Reputation: 19
Using python regex, I am trying to match as many number of p
as the the digit first matched in pattern.
Sample Input
1pp
2p
3ppp
4ppppppppp
Expected Output
1p
None
3ppp
4pppp
Code Tried
I have tried the following code, where i use named group, and give the name 'dig' to the matched digit, now I want to use dig
in repetition {m}
. But the following code does not find any match in pattern
.
pattern = "2pppp"
reTriple = '((?P<dig>\d)p{(?P=dig)})'
regex = re.compile(reTriple,re.IGNORECASE)

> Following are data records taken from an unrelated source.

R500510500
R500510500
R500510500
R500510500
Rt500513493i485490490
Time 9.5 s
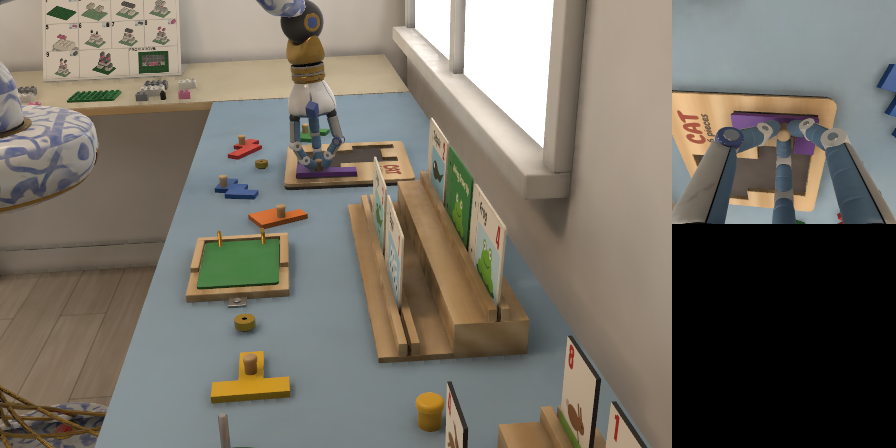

matches = re.finditer(regex,pattern)
I think the problem is that repetition {m}
expects an int m
, where as dig
is a string. But I can't find a way to concatenate an int to string while keeping it int! I tried casting as follows:
reTrip = '((?P<dig>\d)p{%d}'%int('(?P=dig)')+')'
But I get the following error:
ValueError: invalid literal for int() with base 10: '(?P=dig)'
I feel stuck. Can someone please guide.
And its weird that if i instead break reTriple as follows: save the matched digit in a variable first and then concatenate this variable in reTriple, it works, and the expected output is achieved. But this is a work around, and I am looking for a better method.
reTriple = '(?P<dig>\d)'
dig = re.search(reTriple , pattern).group('dig')

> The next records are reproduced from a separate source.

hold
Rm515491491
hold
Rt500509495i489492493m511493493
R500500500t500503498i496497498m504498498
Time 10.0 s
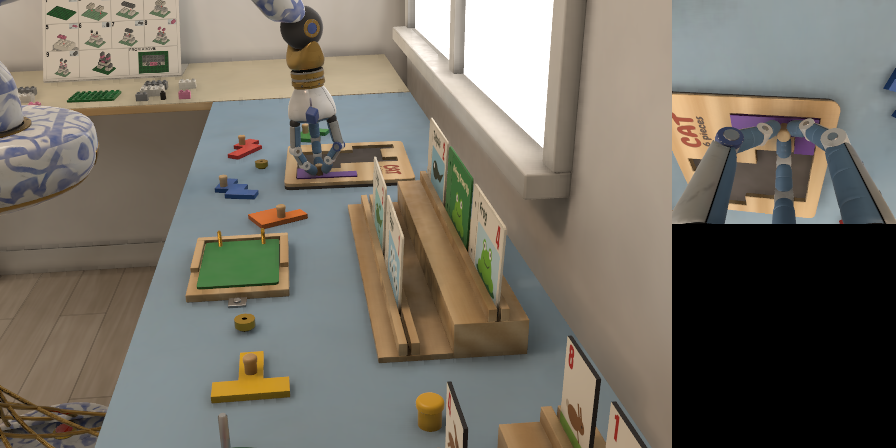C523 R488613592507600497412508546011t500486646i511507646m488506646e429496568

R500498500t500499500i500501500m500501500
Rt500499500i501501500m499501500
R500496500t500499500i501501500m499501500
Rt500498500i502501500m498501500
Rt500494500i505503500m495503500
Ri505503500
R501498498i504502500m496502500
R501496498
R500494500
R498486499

reTriple = reTriple + '(p{1,' + dig + '})'
Upvotes: 1
Views: 468
Reputation: 147146
Here's a single step regex solution which uses a lambda function to check if there are sufficient p
's to match the digits at the beginning of the string; if there are it returns the appropriate string (e.g. 1p
or 3ppp
), otherwise it returns an empty string:
import re
strs = ['1pp',
'2p',
'3ppp',
'4ppppppppp'
]
for s in strs:
print(re.sub(r'^(\d+)(p+).*', lambda m: m.group(1) + m.group(2)[:int(m.group(1))] if len(m.group(2)) >= int(m.group(1)) else '', s))
Output:
1p
3ppp
4pppp
Upvotes: 0
Reputation: 615
Hi you can do another approach something like this without regex
:
from typing import Union
def test(txt: str, var: str ='p') -> Union[str, None]:
var_count = txt.count(var)
number = int(txt[0:len(txt) - var_count:])
if number <= var_count:
return f'{number}{number * var}'
return None
lets test it output:
t = ['1pp', '2p', '3ppp', '4ppppppppp', '10pppppppppp']
for i in t:
print(test(i))
1p
None
3ppp
4pppp
10pppppppppp
Upvotes: 0
Reputation: 26039
You can also do pure string operations without depending on any module for the mentioned strings in the question (digits < 10):
def val_txt(txt):
dig = int(txt[0])
rest_val = 'p' * dig
return f'{dig}{rest_val}' if txt[1:1+dig] == rest_val else None
print(val_txt('1ppp'))
# 1p
Upvotes: 1
Reputation: 75840
It seems that what you are trying basically comes down to: (\d+)p{\1}
where you would use capture group 1 as input for how often you need to match "p". However capture group one seems to be returned as text (not numeric) causing you to find no results. Have a look here for example.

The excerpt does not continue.